Было время, когда я, строя эти наши с ней разговоры, был даже рад такой свободе, я мог говорить за нее что и как угодно, она словно устранилась, и все, что касается слов, было отдано под полную мою юрисдикцию. Но, наверное, с детства в каждом из нас есть некое соотношение реальности, правды и вымысла, и вот в середине ноября — уже вовсю была зима — я вдруг почувствовал, что теряю Веру, то, что я придумываю, больше и больше заслоняет ее настоящую, живую; не зная, что делать, нервничая, я стал требовать от родителей, чтобы мне, причем немедленно, было рассказано все, что им о ней известно. Кто из этих трех женщин ее настоящая мать. Где они живут в Москве и почему мы, чуть ли не ежедневно зовя в дом кучу самого разного народа, никогда не пригласим этих трех сестер, на худой конец не поедем к ним сами. Почему мама даже никогда не позвонит им, не узнает, что и как. С каждым днем настойчивее я требовал, чтобы мы встретились; я видел, что имею на это право, и не мог понять, почему моя быстрая, ловкая в ответах мать всякий раз, когда я заговаривал о Вере, смущалась, начинала жалко и, главное, совсем неубедительно оправдываться. То я слышал, что с этими людьми мы теперь как бы в ссоре и отношений не поддерживаем, то, словно забыв, что говорилось вчера, она объясняла мне, что ждать осталось недолго, зима и весна пройдут — не успеешь оглянуться, а летом я опять поеду на семьдесят третий километр. Она с сестрами уже условилась.
Я был весьма упорным ребенком, но здесь я рано понял, что коса нашла на камень. Ту зиму и начало весны мне все же скрасили несколько больших праздников: Новый год, в феврале — недельная поездка в Петергоф, к тетке моей матери, и катание там на лошадях. Одиннадцатого марта — мой день рождения и куча подарков, в том числе вожделенный велосипед. Год был во всех отношениях один из самых счастливых в жизни моих родителей, и мне от этого тоже перепадало.

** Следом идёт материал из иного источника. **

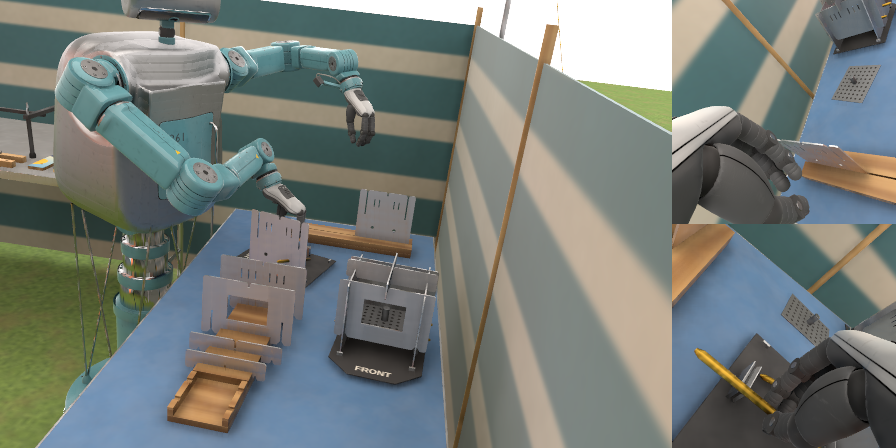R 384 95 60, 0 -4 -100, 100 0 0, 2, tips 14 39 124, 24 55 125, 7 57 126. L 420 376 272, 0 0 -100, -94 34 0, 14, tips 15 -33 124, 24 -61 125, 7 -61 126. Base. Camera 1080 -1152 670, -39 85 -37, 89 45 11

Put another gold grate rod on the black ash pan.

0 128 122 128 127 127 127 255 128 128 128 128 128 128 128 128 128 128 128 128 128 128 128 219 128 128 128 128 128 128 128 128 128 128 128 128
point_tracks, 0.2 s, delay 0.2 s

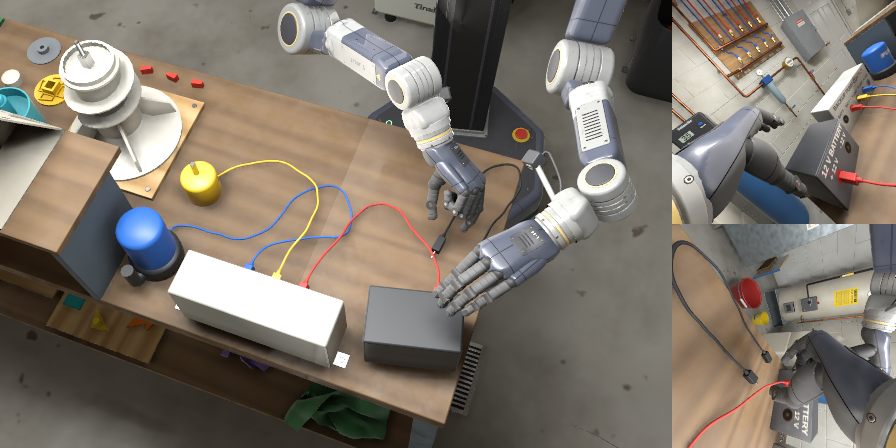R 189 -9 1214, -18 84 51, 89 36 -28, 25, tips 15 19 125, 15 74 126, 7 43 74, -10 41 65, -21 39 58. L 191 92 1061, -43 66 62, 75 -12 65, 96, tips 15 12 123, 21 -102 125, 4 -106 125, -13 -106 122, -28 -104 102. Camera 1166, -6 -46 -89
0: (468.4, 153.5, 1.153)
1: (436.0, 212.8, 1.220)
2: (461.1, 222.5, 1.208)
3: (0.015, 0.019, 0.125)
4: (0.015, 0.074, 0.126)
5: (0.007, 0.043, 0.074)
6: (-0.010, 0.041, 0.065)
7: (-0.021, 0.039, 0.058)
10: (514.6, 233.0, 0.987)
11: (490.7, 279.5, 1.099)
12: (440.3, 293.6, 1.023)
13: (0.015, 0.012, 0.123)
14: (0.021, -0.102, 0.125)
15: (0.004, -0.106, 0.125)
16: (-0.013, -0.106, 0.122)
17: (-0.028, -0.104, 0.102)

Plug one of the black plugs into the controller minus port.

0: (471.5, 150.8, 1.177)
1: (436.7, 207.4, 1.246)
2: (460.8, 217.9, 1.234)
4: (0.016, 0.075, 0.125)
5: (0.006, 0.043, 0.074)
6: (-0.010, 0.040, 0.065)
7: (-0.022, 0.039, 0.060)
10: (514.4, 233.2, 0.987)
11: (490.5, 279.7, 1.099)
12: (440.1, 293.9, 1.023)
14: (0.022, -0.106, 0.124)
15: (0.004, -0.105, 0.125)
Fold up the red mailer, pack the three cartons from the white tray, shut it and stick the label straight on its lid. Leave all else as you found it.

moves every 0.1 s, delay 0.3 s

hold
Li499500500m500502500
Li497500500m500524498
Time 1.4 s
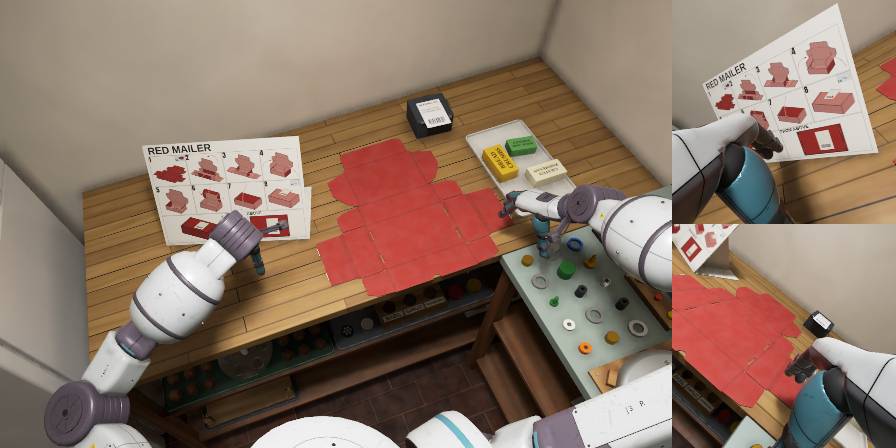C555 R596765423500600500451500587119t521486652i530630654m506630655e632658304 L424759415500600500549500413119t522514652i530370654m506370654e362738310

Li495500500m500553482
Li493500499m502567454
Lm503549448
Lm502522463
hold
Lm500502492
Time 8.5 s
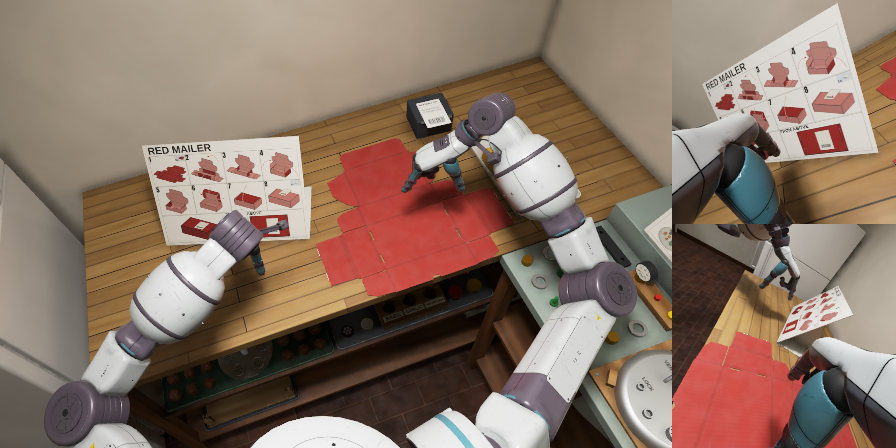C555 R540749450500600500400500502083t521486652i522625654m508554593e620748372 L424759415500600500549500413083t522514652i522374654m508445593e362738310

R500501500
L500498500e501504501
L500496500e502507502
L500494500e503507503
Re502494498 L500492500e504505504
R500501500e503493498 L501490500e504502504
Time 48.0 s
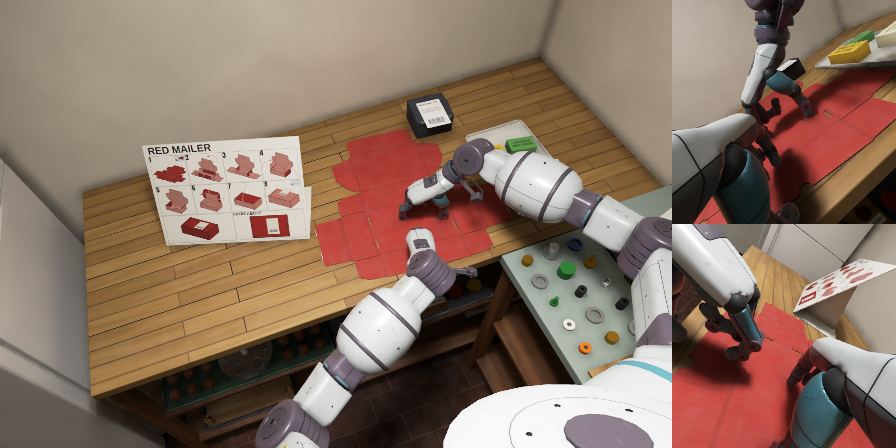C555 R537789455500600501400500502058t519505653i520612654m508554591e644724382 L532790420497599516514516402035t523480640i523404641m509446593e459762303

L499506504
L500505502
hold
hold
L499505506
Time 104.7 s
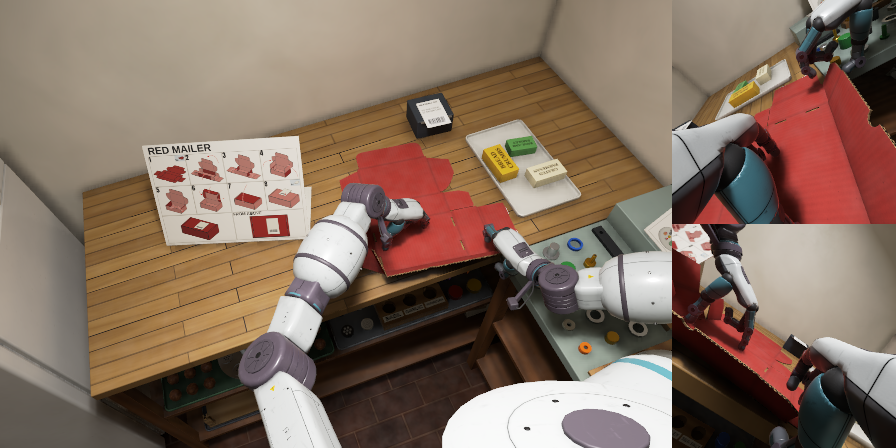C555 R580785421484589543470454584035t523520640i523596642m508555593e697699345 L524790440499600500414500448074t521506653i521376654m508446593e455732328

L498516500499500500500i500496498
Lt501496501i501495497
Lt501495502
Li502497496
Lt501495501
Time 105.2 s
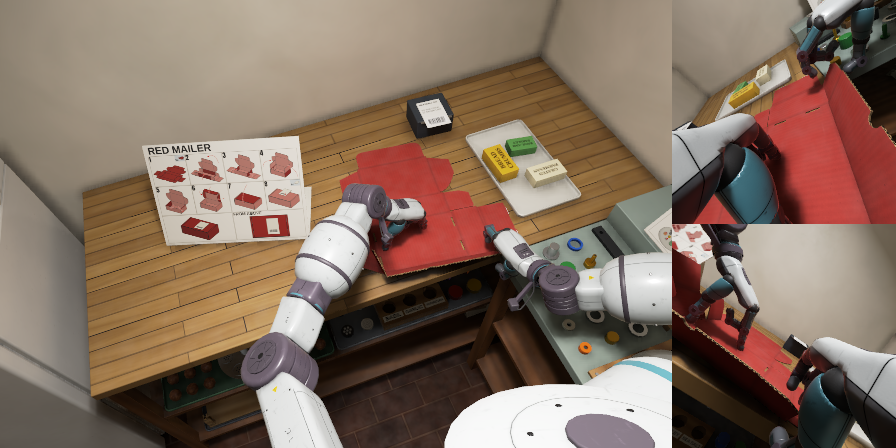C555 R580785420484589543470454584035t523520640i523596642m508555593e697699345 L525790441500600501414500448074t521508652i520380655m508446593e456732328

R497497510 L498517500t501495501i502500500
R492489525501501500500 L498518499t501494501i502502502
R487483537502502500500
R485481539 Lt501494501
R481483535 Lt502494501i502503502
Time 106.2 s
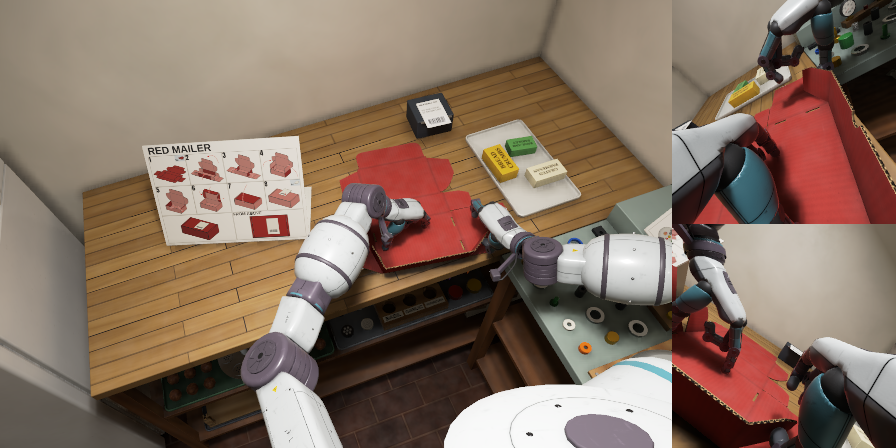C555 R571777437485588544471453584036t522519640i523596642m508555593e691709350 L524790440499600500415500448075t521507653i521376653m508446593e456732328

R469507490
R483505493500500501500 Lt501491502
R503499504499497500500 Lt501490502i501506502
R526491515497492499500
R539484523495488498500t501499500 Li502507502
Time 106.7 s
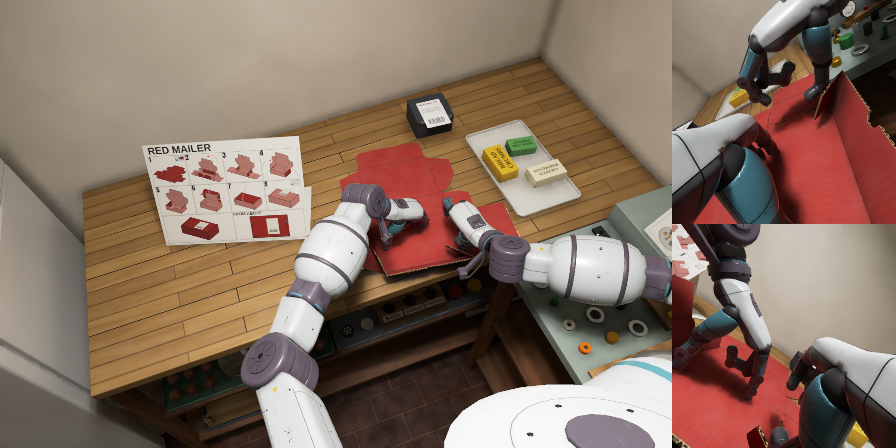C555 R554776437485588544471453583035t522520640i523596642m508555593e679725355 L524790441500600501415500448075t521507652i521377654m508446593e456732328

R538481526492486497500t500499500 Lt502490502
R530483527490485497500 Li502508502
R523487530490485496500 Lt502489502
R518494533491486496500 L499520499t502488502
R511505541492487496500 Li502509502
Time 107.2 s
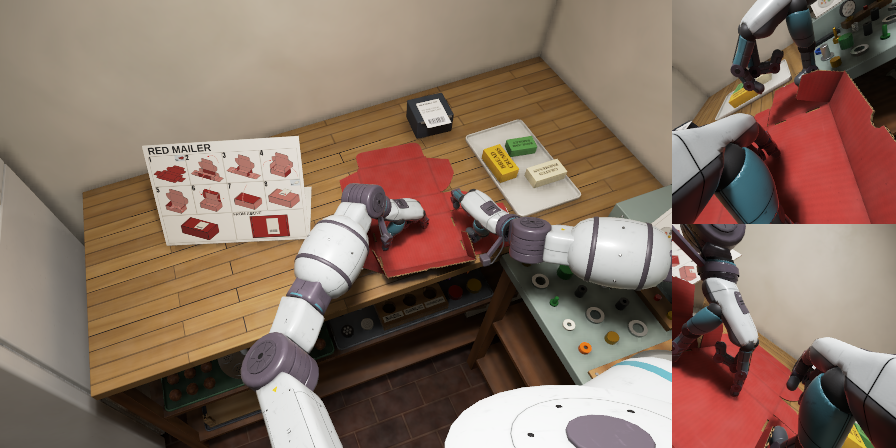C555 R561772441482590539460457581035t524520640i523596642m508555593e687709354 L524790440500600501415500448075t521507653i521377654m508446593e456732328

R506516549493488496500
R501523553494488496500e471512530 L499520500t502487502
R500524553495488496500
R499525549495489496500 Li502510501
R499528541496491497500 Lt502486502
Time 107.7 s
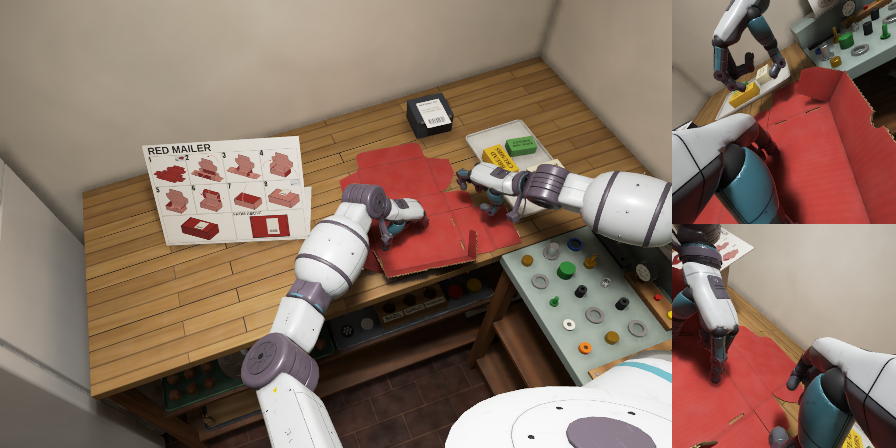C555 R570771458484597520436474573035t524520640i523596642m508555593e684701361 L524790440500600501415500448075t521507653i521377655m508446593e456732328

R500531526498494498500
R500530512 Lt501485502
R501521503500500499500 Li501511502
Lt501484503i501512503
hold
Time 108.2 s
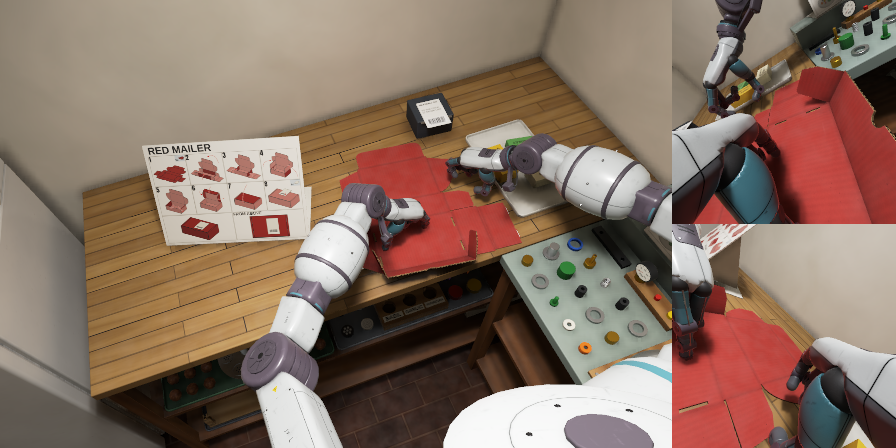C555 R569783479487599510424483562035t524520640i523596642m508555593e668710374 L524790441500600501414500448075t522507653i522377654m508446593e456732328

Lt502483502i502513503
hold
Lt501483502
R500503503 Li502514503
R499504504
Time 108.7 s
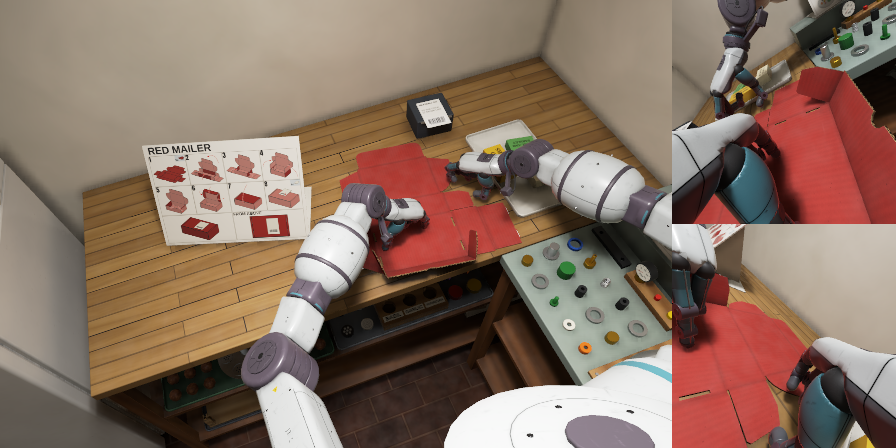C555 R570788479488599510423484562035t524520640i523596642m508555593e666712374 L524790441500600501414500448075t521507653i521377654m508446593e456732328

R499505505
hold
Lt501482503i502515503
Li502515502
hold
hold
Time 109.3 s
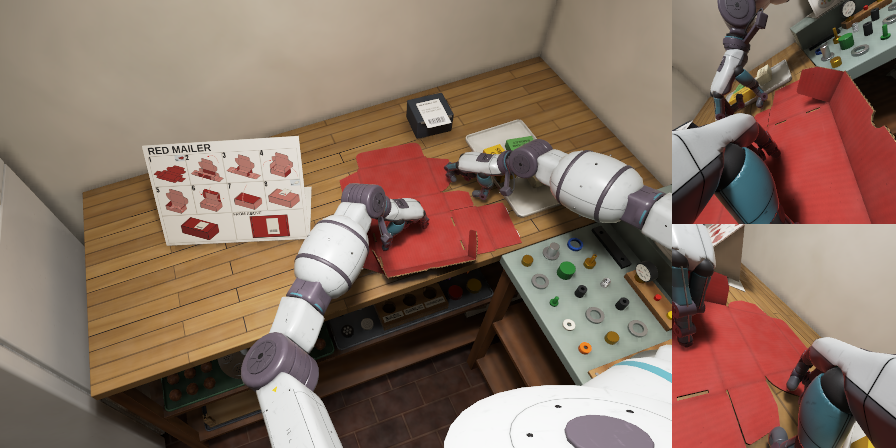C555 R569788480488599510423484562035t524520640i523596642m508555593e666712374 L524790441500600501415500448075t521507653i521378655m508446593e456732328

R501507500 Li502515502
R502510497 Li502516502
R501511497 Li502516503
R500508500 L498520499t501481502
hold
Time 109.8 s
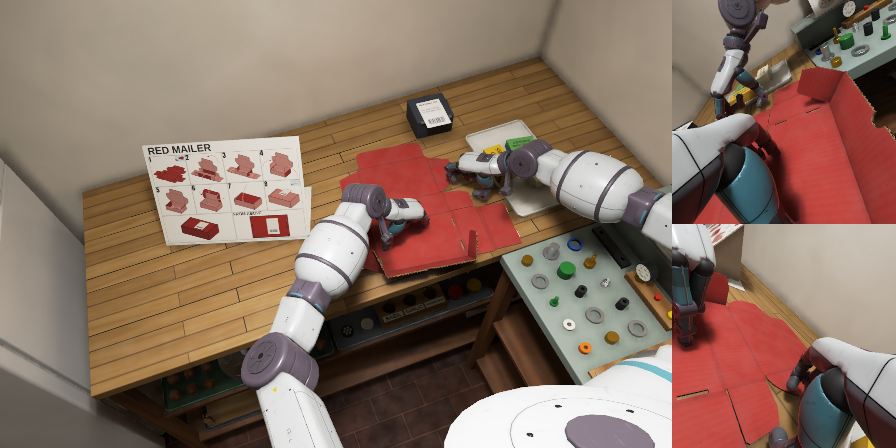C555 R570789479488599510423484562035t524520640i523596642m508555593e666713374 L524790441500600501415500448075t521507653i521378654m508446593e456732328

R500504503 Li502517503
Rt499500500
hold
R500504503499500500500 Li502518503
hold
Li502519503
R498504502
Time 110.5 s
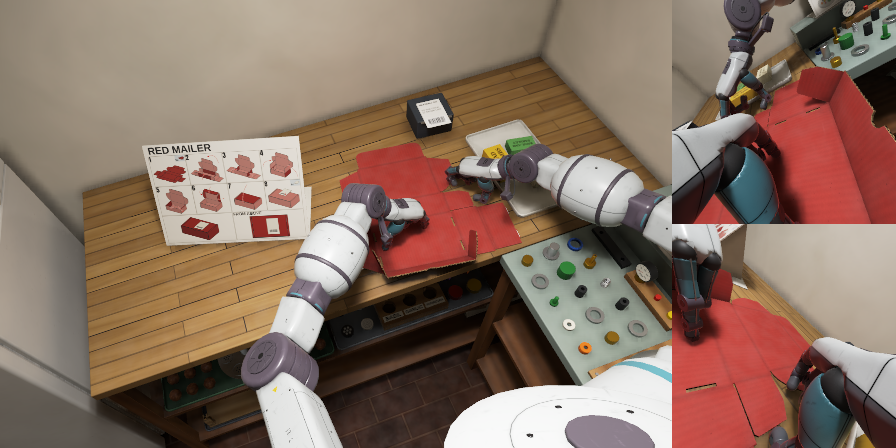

Весной, в апреле, когда стаял снег, я сделался одним из самых прилежных во дворе посетителей песочницы. Последние два года я считался непослушным, своевольным ребенком, теперь же бабушки девочек, живших в нашем доме, не могли на меня нарадоваться. Часами я самозабвенно лепил куличи. Я был уже достаточно умен, чтобы понимать, что тайна Веры в ее умении владеть своим телом, в ее умении всегда вовремя отпускать его и сдерживать, и теперь, второй раз после дачи, пытался этому научиться. То, что я, чисто интуитивно, нащупывал в футболе (движение ног), она свободно знала всем своим существом. Я лепил куличи два месяца, до конца мая проводя за этим странным для мальчика занятием каждую прогулку, и хотя, конечно, не достиг Вериного мастерства, все-таки стал понимать, в чем тут суть, увидел, что сделать согласным движение этих тысяч маленьких мышц и мускулов и вправду можно. Словом, я неплохо подготовился к новому лету и очень на него ставил, тем более что к середине мая было уже точно известно, что мы будем жить на той же даче.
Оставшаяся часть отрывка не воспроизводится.